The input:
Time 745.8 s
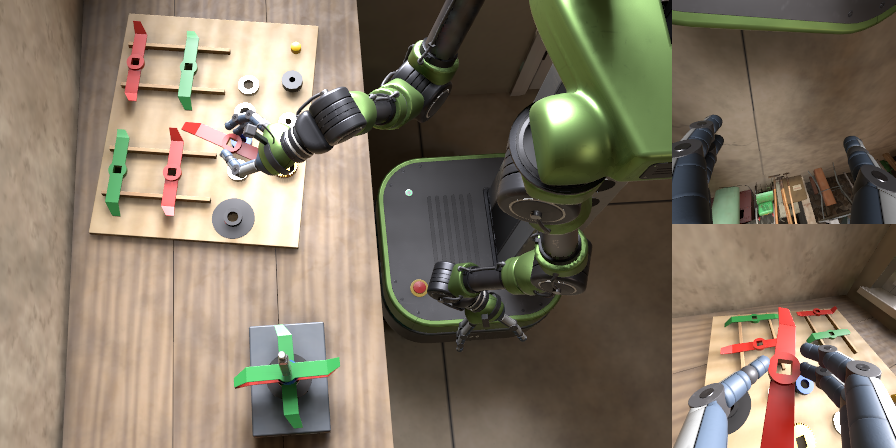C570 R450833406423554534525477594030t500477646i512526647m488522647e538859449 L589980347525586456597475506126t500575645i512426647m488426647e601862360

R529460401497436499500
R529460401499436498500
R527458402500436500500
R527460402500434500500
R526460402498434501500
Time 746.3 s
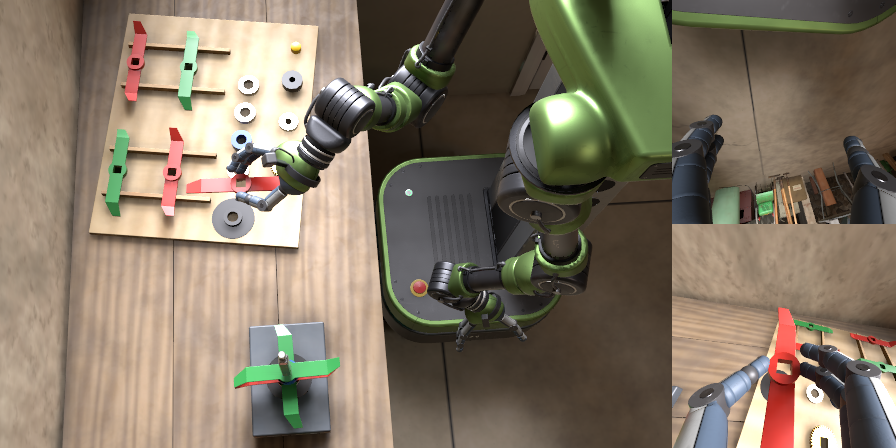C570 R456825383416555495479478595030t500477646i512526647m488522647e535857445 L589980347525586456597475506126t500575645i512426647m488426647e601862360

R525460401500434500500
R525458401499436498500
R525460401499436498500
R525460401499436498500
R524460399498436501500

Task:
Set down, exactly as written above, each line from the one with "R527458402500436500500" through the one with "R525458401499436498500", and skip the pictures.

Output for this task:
R527458402500436500500
R527460402500434500500
R526460402498434501500
Time 746.3 s
C570 R456825383416555495479478595030t500477646i512526647m488522647e535857445 L589980347525586456597475506126t500575645i512426647m488426647e601862360

R525460401500434500500
R525458401499436498500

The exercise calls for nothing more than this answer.